Generative models are pushing the limits of what our machines can do. One of the sign of this push is perhaps the pressing need to redefine what differentiates us as human. A definition is needed from an identity standpoint: what defines us. But it also makes sense in the scientific and technical world: what is the next boundary?
As a side note this question is coming back so often in history, biology and artificial life. I guess wisdom suggests an answer: “in the long term: nothing”.
Turing tests
Turing tests have been nice tools to think about performance in artificial intelligence. Can a machine pass for a human? I am using “tests” as a plural, as they can have many flavors:
- For how long?
- At what task? E.g. chat, voice discussion, art generation
- With curation? Can a human curator pick the best answer from a limited set?
Curation is actually what today makes things looks a lot better that what they really are. We can still be thankful of the crowd to actually weed out the 50 - 90% garbage that is produced. But saying “I like this picture” is a task that we can agree is way simpler than making the picture.
Let me quote you “I, Robot”:
Spooner: “Can a robot write a symphony? Can a robot turn a canvas into a beautiful masterpiece”
Sonny: “Can you?”
The joke is on us. I can still not write a symphony, or decently paint or draw… But most of my tries at graphic designe are trumped by all the current generative models, Midjourney, Stable Diffusion and the likes are mind-blowing. Strangely enough before “I, Robot” was released, David Cope generated music through his EMI program. And it is amazing.
If our Turing test is “creating an art piece with curation”… those systems do pass the test. And if anything, such a test would demonstrate super human abilities, those systems are much faster than any human and they cover a range of skills (through different styles) that no human has, including experts.
The question is what is the boundary between what experts can and models can not achieve. For now.
Stochastic parrots
“Stochastic parrots” is a dismissive term that has been brought to my attention, perhaps even coined, through a paper from last year by Emily Bender et al. 2021 to discuss about text generative models such as BERT and GPT-3.

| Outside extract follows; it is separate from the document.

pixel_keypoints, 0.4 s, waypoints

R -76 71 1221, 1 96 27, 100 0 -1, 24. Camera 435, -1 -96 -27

The idea behind this obscure jargon is that those models are learning what makes a sentence or a paragraph meaningful to us. It is in a sense a way of modeling a statistical distribution. That’s the “stochastic” part.
Once models have learnt this, you just run them with an input and a few random parameters, it generates new things. Those new things might feel novel for a human. Yet from the model standpoint they are just coming from the learnt distribution, that is just repeated in a different context, that’s the “parrot” part.

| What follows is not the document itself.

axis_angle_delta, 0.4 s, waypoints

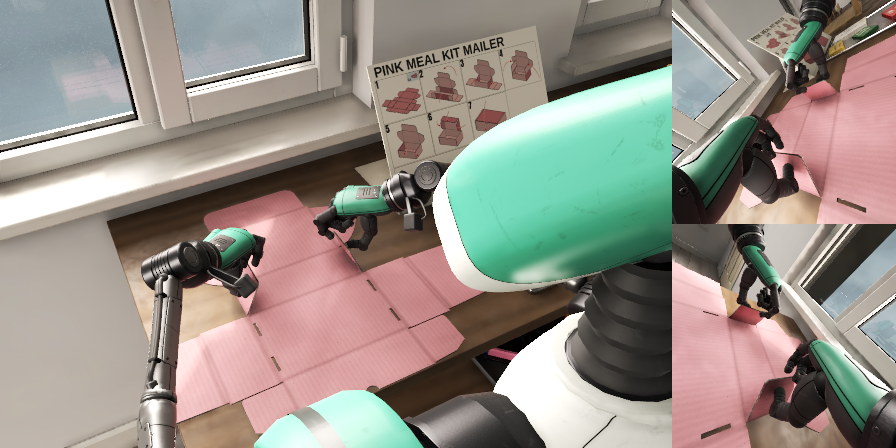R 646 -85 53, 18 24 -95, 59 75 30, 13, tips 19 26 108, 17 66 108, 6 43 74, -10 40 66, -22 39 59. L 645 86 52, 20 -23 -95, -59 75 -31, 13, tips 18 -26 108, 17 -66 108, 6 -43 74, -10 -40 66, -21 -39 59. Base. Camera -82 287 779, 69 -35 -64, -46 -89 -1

Is it really learning? In my understanding, yes.
Is it creativity though? It covers a lot of what we call as creativity.
What is left for humans
Van Gogh was a prolific painter, he produced about one painting every four day during ten years. What is considered of his contributions?
The paintings themselves? Style transfer models were already incredibly good at producing Van Gogh paintings. His style was particularly good for it, so the researchers showcased it a lot. Modern image generative models seem to produce better images as soon as you add “ArtStation” or “4k” or “dramatic” in your prompt. It has just learnt the meaningful difference between toddler drawings and mastery.
And that, leads us to the point of this essay.
Style …
All the above mentioned models are wonders when it comes to recombining meaning and style. They have first a good definition of what a given style is and how it can be connected to a meaning (or an input). But they are not able to come up with a new style.
They will show you a vision of anything you want from a news event, to a medieval fantasy scene in Dali’s style, but they will not invent a new style that will be recognized as aesthetically pleasing by humanity like Dali’s was.
So to go back to my initial definition, the key in our updated version of the Turing test is to tweak the task, “generate a style recognized by a community of experts as both novel and valuable”.
That is a test perhaps only a handful humans can succeed on the planet for a specific domain. A feat that is only achieve by a handful in each generation.
Perceiving technology as magic does not help us at understanding it … yet I could not resist to integrate a personification created by Stable Diffusion as a header of this article. Sorry .
The glitches you can notice on the texture are man made though.